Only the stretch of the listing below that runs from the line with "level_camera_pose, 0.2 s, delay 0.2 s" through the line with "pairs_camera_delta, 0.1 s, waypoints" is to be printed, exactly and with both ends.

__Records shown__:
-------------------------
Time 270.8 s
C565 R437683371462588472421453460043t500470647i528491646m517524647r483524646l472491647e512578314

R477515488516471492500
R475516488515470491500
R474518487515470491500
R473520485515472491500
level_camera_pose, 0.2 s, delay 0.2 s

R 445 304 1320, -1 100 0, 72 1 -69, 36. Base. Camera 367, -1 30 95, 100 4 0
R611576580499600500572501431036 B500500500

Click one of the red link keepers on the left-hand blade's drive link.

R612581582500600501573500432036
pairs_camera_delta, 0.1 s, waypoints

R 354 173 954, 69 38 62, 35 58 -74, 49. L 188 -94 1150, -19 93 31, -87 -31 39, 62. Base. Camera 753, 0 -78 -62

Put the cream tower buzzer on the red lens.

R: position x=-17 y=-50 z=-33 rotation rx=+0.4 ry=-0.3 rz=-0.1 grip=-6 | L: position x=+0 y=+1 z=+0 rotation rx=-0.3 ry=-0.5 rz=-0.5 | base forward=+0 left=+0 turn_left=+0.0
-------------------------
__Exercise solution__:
level_camera_pose, 0.2 s, delay 0.2 s

R 445 304 1320, -1 100 0, 72 1 -69, 36. Base. Camera 367, -1 30 95, 100 4 0
R611576580499600500572501431036 B500500500

Click one of the red link keepers on the left-hand blade's drive link.

R612581582500600501573500432036
pairs_camera_delta, 0.1 s, waypoints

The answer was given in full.